With no building, no kitchen and her equipment stuck in the red zone Nicky pondered what next.
"As I sat and thought I realised I had two secret weapons. The first is my husband, a closet clever clogs when it comes to engineering. The other is the team at Taurus Group who gave me the ability to realise I could create something different and be financially more successful.
"So I went mobile. My husband designed a trailer kitchen and Taurus provided a financial plan to establish Verve Real Food Catering. Three years on, we now have two mobile kitchens, both have walk in chillers, full gas cooking and are able to accommodate up to five chefs working simultaneously, meaning we can create meals for up to 300 diners," she says.
With the loss of so many venues after the quakes, going mobile has proved to be a good move for Nicky with people picking all sorts of venues for events that don't have kitchens. She's also able to indulge her passion for real food and fantastic service, knowing the financial aspects of the business are being overseen by Taurus.
"I simply love being in the kitchen, cooking and creating – this is what I am good at. So I'm quite happy to pay for good financial and tax advice," she says.
"The team at Taurus manage my business and personal financial affairs, they're always available and we consider them to be part of the management team."

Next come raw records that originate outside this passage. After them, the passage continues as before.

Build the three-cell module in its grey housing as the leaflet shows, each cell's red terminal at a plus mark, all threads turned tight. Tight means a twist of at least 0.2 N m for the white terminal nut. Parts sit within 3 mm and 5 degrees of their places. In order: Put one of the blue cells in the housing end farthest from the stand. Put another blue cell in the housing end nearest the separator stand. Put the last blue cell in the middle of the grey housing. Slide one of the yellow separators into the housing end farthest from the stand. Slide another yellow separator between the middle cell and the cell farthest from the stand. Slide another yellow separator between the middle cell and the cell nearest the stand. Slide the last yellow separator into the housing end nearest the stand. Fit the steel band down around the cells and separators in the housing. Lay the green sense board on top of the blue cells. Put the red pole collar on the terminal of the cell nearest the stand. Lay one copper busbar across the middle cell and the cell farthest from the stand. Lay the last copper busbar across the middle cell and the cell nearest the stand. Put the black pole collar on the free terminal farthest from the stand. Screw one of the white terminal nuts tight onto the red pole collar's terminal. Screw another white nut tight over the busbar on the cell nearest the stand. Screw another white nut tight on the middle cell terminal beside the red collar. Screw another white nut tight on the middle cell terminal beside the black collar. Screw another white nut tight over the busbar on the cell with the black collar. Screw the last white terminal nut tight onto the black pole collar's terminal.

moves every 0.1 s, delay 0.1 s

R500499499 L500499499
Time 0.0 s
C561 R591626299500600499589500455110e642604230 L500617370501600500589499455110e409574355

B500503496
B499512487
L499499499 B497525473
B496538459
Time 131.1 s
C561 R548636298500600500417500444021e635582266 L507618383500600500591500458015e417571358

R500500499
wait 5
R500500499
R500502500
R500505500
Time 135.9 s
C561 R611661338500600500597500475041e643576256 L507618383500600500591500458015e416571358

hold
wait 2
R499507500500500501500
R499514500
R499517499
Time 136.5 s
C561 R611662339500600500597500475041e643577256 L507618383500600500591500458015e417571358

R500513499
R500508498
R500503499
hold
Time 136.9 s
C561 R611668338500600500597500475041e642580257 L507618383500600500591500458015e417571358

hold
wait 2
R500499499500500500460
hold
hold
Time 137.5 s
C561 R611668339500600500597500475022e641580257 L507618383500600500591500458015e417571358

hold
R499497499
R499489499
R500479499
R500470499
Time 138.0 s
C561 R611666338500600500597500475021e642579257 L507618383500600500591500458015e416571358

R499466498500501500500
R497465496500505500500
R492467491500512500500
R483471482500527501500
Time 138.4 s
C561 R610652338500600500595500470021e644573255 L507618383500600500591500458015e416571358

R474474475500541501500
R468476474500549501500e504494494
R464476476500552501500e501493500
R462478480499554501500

The change in Nicky's circumstances has led to a far better business result. Mobile catering has proven to be way more profitable and she jokes she used to be very good at losing money but now it's different. Overheads are low and Nicky is the only full-time employee.
"Thanks to Taurus we have a very efficient financial structure, which means we can get on with doing what we do best – creating real, fresh and exquisite food experiences," Nicky says.